The slow but inexorable pace of social change sometimes leaves political parties stranded. One hundred years ago on Wednesday, Labour won more seats than the Liberals in the general election, and six weeks later Ramsay MacDonald formed the first Labour government after negotiations in a hung parliament.
The Liberal party had seen the organised working class coming, but had failed to do enough to accommodate it.
Today, the Conservative Party has noticed the rise in the proportion of graduates in the electorate, and it doesn’t like it. But it won the last election on the votes of non-graduate Leavers, so it cannot decide what to do to secure its future in a country that is changing.
Professor Rob Ford of the University of Manchester presented new research at the Social Market Foundation this week on how education has become the new divide in British politics. Since the 2015 general election and the 2016 referendum, graduates have become more Labour and more pro-EU, while non-graduates have become more Tory and anti-EU. And all the time, there are more graduates in the population, up from one-fifth to one-third in the past two decades – a share that will go on rising for 40-50 years, Prof Ford said, even if, as some Tories belatedly wish, the expansion of universities is thrown into reverse.
Professor Ford said: “Demographic change is alien to political analysis because it is slow and relentless, like a glacier.” It is a wall of ice that threatens the Conservatives in addition to all the short-term pressures on government at a time of pinched living standards.
He thought that the immediate causes of unpopularity had distracted the Tories from underlying adverse changes. They mean that the playing field is tilting against the Tories all the time. They mean that when we observe that Boris Johnson won in 2019 because of Brexit deadlock, Jeremy Corbyn and Johnson’s own positive appeal, and that none of those will apply next time, there is a fourth change, which is that the electorate has become slightly more pro-Labour and more pro-EU.
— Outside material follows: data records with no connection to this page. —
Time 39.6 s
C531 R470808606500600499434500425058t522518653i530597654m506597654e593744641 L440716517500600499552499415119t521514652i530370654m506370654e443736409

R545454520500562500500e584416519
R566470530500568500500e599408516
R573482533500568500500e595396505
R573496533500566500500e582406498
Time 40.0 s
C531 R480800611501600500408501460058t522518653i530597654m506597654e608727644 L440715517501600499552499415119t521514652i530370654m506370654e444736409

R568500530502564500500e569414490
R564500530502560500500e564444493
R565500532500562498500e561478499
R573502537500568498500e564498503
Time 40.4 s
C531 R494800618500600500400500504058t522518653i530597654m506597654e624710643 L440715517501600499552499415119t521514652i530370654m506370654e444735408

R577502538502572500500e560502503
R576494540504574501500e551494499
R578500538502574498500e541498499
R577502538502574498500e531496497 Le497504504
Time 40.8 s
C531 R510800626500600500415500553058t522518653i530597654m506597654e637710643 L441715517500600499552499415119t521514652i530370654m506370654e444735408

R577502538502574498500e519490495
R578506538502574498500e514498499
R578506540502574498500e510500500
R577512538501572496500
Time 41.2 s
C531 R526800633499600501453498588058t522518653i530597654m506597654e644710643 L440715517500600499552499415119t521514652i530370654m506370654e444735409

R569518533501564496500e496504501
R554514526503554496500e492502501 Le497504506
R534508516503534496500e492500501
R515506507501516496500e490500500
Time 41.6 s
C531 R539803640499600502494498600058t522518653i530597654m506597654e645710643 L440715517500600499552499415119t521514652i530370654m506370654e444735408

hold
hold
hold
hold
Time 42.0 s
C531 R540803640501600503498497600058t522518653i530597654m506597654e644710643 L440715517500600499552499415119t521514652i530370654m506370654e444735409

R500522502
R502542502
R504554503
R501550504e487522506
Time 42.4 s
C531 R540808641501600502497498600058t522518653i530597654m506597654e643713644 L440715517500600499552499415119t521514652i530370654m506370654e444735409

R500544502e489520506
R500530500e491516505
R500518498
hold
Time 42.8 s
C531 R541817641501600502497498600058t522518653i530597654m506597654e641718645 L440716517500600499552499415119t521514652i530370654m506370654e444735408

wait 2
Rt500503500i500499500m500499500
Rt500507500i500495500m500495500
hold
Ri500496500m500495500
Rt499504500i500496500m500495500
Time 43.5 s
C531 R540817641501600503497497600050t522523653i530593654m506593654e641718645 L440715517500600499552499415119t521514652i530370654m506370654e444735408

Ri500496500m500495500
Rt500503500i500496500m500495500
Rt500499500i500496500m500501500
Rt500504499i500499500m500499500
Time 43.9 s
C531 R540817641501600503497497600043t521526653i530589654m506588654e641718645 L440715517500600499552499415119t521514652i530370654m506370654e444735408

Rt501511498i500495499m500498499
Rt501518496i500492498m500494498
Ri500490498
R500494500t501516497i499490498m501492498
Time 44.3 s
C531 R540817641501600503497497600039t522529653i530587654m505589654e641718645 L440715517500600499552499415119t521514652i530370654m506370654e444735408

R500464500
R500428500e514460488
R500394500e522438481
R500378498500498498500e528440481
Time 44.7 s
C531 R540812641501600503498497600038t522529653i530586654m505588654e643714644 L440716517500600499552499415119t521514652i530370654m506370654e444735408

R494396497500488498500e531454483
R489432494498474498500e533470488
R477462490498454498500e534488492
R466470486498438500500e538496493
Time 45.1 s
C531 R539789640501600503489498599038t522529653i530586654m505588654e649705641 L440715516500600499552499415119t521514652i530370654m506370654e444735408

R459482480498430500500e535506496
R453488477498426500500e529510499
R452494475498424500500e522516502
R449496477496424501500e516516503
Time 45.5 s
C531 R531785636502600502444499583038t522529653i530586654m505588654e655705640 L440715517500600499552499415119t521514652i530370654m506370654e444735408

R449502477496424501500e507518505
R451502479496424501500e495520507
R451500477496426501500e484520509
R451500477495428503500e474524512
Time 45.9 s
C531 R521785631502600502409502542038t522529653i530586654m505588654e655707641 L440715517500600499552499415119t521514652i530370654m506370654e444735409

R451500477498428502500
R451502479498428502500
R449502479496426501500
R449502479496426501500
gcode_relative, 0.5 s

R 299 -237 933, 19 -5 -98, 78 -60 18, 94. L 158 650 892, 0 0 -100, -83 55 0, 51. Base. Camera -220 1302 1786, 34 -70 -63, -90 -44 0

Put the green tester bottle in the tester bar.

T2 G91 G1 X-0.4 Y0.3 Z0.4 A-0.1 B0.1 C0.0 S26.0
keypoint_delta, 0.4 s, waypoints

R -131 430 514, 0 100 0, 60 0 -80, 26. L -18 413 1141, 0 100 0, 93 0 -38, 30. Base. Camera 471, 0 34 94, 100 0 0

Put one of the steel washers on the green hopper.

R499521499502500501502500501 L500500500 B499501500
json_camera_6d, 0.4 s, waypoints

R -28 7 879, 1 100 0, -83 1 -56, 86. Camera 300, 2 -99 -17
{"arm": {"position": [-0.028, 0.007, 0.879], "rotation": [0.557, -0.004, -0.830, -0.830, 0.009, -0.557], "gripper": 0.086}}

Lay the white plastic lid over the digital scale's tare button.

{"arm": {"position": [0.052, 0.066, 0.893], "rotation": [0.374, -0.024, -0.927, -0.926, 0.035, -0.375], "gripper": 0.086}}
The pace of change is slow but significant. The effect is that a rerun EU referendum now would be 54-46 per cent for Remain, if graduates and non-graduates voted as they did seven years ago.
Not only does this mean that the main Conservative-Labour battleground is more forbidding for Sunak, but there are large chunks of the Tory vote last time that could break off and fall suddenly into the sea.
Professor Ford is particularly interested in the 40 most graduate-heavy seats that the Tories have to defend to remain in office. They include “a huge swathe around London, where the Liberal Democrats are the challenger, which could form a Lib Dem graduate heartland”.
Just because well-known Conservatives such as Dominic Raab in Esher defied predictions that their seats were vulnerable last time does not mean that they are safe. Next time, the graduate shift makes it even more likely that the dominoes will fall. No wonder Raab is not standing again.
Professor Ford compared Tory complacency about its southern seats to the Labour Party’s lack of awareness of the threat to it of Scotland in 2015 and in the red wall in 2019 – “‘Those seats will never go,’ until they do”.
There is worse to come from the Social Market Foundation analysis. While the Tories risk losing a chunk of their graduate vote to the Lib Dems, their non-graduate core vote is also under threat, from the opposite direction. Reform UK, formerly the Brexit Party, the company set up by Nigel Farage and still majority-owned by him, as Tom McTague of UnHerd points out, is doing well in the opinion polls. About 8 per cent of people say they intend to vote for it, despite minimal coverage in the mainstream media.
One of Farage’s reasons for going on I’m a Celebrity was to promote himself with a view to playing a role in the coming election. His party, currently led by Richard Tice, has belatedly accepted the error of its rebranding by applying to be listed on election ballot papers as “Reform UK: The Brexit Party”.
Who knows what mayhem Farage and Tice can wreak with an anti-immigration, “Brexit was done all wrong” message, standing in Tory seats where its candidates were stood down last time. Whereas, once upon a time in the Ukip years, Farage attracted votes from Labour and Tory supporters alike, the graduate shift means that his support comes now overwhelmingly from disaffected Tories.
Which means that the Tories are retreating on three fronts at once. Nationally, they are being pushed back by a resurgent Labour Party, which now looks like a moderate and competent alternative, with a graduate voting base and strong bridges to socially conservative non-graduates whose main concern is the cost of living.
“It is not possible for either party to build an election-winning coalition without bridging the divide,” said Professor Ford. At the last election, Johnson did it. This time, Starmer is doing it.
At the same time, the Tories are vulnerable to the Lib Dems in those Home Counties seats around London. And on top of all that, their core vote is being eaten away by Farage’s party, as capable of mobilising anti-immigration votes as Geert Wilders in the Netherlands and Donald Trump in the US.
That is why Professor Ford said that a Canada 1993 scenario – the Tory party there went from governing with a majority to just two seats – was “a real, under-discussed possibility” at the next UK election.